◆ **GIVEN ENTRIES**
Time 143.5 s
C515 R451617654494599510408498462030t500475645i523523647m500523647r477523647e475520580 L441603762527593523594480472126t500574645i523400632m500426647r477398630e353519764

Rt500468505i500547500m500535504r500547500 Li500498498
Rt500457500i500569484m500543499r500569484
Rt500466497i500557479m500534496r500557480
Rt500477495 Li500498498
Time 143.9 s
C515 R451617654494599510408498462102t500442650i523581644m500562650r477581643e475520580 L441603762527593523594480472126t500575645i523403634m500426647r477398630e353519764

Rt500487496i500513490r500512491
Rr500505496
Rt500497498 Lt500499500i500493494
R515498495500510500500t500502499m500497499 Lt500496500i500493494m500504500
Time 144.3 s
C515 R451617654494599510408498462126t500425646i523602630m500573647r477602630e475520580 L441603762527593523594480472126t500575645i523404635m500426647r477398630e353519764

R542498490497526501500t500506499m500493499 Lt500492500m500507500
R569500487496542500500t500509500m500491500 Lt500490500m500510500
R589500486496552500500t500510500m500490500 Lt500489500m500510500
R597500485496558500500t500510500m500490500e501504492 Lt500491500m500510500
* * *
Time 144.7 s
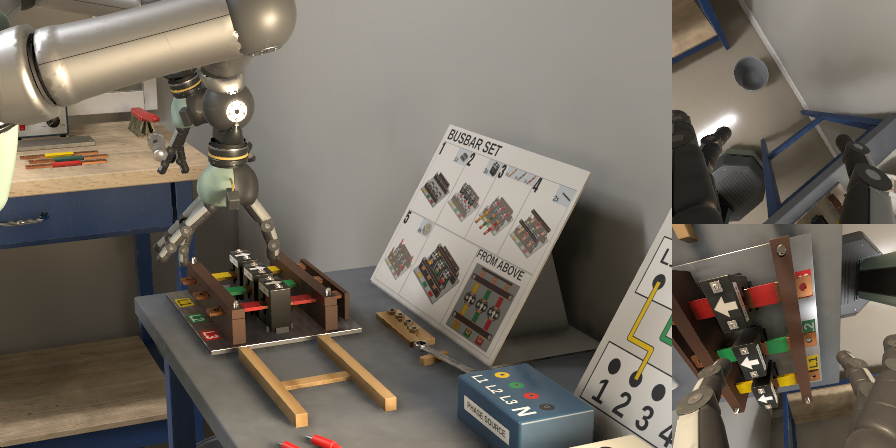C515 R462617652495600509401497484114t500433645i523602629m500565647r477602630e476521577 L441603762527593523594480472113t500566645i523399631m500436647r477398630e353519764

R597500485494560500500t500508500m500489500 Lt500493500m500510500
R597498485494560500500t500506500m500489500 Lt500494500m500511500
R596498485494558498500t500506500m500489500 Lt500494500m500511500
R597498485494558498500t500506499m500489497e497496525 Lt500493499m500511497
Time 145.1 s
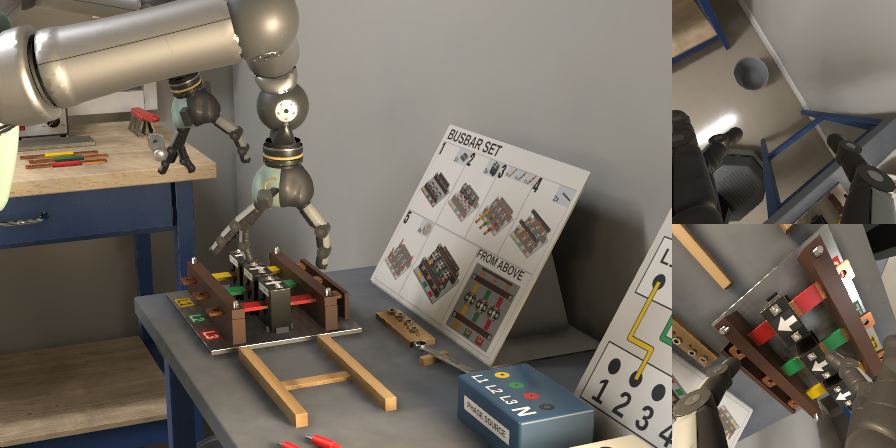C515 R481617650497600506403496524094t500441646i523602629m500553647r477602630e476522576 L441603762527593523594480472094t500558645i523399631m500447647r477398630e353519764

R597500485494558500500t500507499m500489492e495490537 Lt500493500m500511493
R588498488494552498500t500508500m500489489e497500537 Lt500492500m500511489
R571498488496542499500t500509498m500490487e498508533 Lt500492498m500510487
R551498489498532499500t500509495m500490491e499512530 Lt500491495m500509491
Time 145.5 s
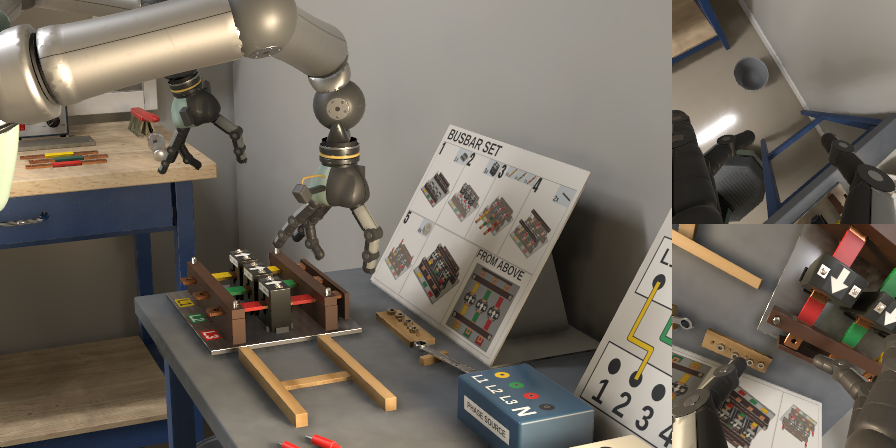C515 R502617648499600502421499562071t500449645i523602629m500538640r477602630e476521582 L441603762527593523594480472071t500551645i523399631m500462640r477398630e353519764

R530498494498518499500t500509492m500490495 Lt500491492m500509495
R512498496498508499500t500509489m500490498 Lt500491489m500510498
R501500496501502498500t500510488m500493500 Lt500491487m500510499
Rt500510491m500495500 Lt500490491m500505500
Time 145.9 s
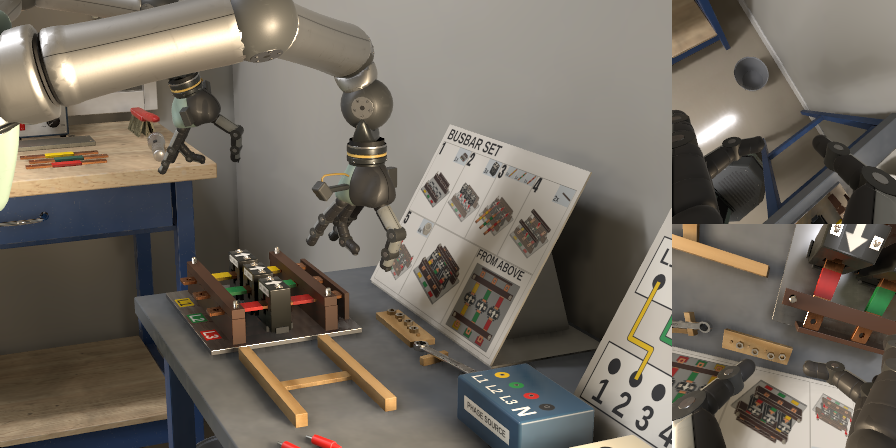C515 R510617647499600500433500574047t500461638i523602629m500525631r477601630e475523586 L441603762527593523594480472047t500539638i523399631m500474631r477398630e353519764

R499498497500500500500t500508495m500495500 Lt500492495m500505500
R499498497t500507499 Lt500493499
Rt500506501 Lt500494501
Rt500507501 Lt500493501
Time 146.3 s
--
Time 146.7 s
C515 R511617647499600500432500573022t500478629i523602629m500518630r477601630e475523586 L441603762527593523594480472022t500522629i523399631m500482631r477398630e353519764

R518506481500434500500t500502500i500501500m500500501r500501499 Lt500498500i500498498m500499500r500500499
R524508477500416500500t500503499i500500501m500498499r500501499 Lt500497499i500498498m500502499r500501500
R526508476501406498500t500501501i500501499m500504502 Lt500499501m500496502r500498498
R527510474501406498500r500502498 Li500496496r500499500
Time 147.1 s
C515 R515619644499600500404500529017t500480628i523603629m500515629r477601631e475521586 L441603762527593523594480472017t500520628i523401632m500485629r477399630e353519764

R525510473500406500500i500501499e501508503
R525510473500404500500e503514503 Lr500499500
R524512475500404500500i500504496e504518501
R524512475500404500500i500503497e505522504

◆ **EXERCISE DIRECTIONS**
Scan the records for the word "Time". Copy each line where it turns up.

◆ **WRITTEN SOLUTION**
Time 143.5 s
Time 143.9 s
Time 144.3 s
Time 144.7 s
Time 145.1 s
Time 145.5 s
Time 145.9 s
Time 146.3 s
Time 146.7 s
Time 147.1 s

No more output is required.